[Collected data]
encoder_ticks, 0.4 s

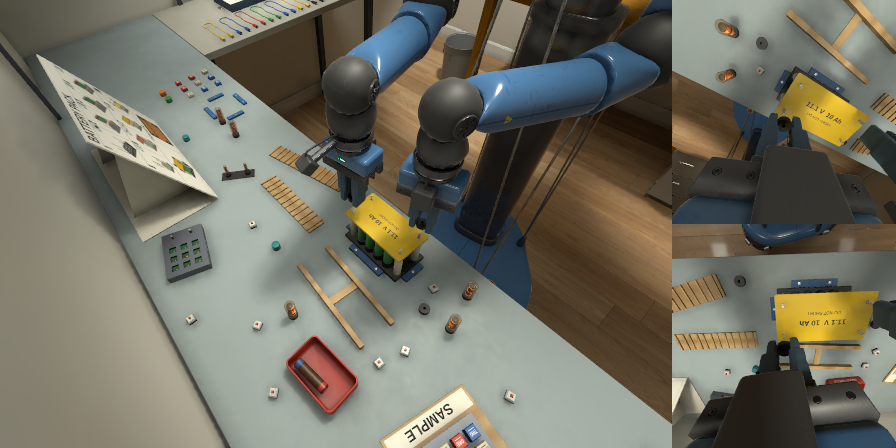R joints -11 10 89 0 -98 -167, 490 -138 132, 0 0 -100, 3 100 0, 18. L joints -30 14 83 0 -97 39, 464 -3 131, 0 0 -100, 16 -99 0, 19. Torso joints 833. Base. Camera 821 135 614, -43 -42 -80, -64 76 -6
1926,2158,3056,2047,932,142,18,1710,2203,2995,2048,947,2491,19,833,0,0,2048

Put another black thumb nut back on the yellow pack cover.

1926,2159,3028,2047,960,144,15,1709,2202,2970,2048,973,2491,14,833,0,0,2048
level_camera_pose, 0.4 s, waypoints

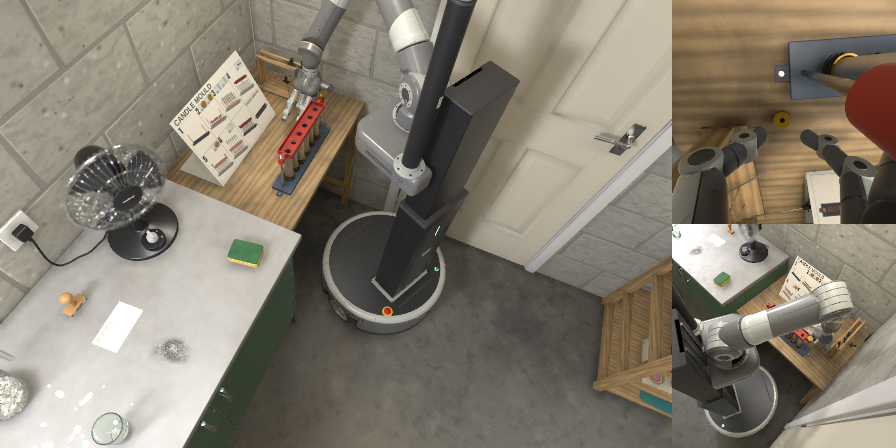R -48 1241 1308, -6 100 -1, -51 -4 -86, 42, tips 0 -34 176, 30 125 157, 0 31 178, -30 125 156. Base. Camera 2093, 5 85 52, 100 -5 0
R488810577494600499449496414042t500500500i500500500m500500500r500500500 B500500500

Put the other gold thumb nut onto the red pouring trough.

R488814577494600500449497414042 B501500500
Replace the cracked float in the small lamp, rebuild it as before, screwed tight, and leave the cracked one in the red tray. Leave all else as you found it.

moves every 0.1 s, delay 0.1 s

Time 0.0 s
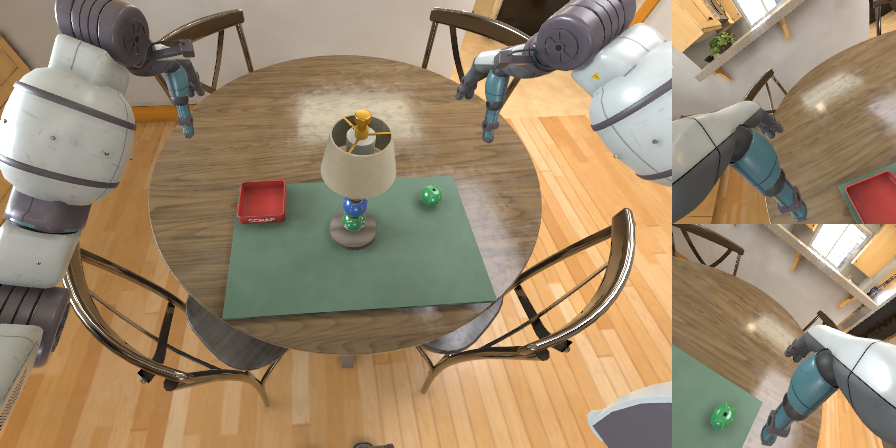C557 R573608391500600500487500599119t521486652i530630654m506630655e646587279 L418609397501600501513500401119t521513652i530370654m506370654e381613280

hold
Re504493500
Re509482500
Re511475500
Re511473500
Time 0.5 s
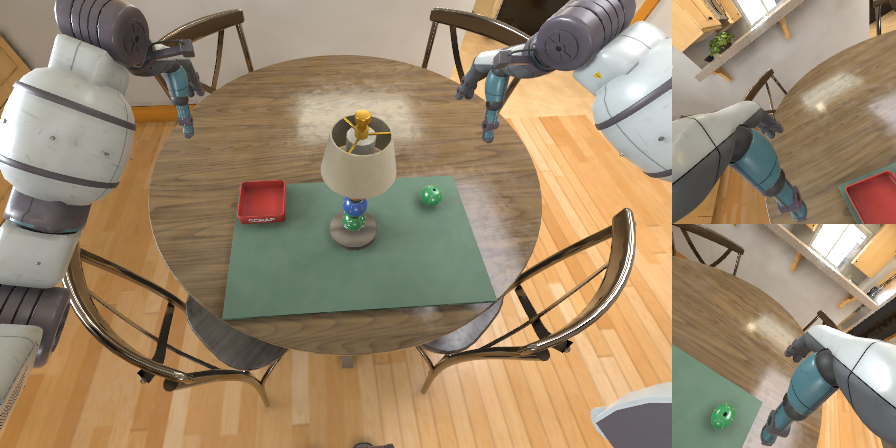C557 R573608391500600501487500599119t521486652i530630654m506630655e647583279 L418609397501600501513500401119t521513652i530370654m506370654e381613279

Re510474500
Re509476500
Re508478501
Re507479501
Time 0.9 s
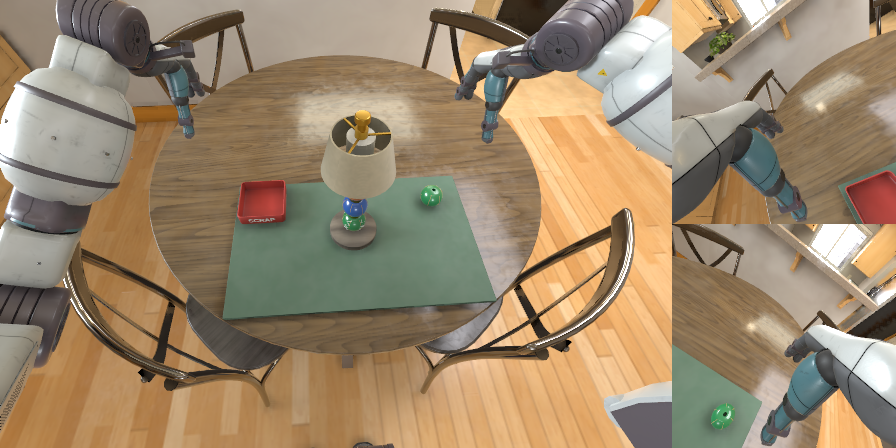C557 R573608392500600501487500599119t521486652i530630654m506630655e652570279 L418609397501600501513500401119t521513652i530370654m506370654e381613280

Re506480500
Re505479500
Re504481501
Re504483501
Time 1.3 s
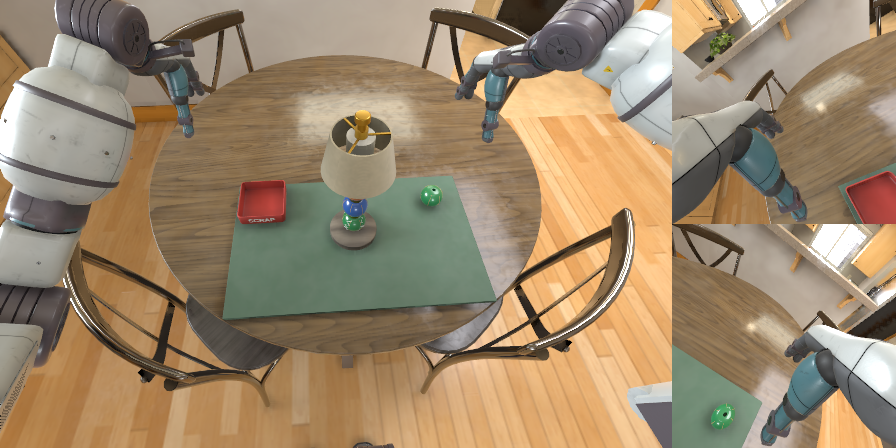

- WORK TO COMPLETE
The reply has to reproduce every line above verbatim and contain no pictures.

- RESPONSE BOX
encoder_ticks, 0.4 s

R joints -11 10 89 0 -98 -167, 490 -138 132, 0 0 -100, 3 100 0, 18. L joints -30 14 83 0 -97 39, 464 -3 131, 0 0 -100, 16 -99 0, 19. Torso joints 833. Base. Camera 821 135 614, -43 -42 -80, -64 76 -6
1926,2158,3056,2047,932,142,18,1710,2203,2995,2048,947,2491,19,833,0,0,2048

Put another black thumb nut back on the yellow pack cover.

1926,2159,3028,2047,960,144,15,1709,2202,2970,2048,973,2491,14,833,0,0,2048
level_camera_pose, 0.4 s, waypoints

R -48 1241 1308, -6 100 -1, -51 -4 -86, 42, tips 0 -34 176, 30 125 157, 0 31 178, -30 125 156. Base. Camera 2093, 5 85 52, 100 -5 0
R488810577494600499449496414042t500500500i500500500m500500500r500500500 B500500500

Put the other gold thumb nut onto the red pouring trough.

R488814577494600500449497414042 B501500500
Replace the cracked float in the small lamp, rebuild it as before, screwed tight, and leave the cracked one in the red tray. Leave all else as you found it.

moves every 0.1 s, delay 0.1 s

Time 0.0 s
C557 R573608391500600500487500599119t521486652i530630654m506630655e646587279 L418609397501600501513500401119t521513652i530370654m506370654e381613280

hold
Re504493500
Re509482500
Re511475500
Re511473500
Time 0.5 s
C557 R573608391500600501487500599119t521486652i530630654m506630655e647583279 L418609397501600501513500401119t521513652i530370654m506370654e381613279

Re510474500
Re509476500
Re508478501
Re507479501
Time 0.9 s
C557 R573608392500600501487500599119t521486652i530630654m506630655e652570279 L418609397501600501513500401119t521513652i530370654m506370654e381613280

Re506480500
Re505479500
Re504481501
Re504483501
Time 1.3 s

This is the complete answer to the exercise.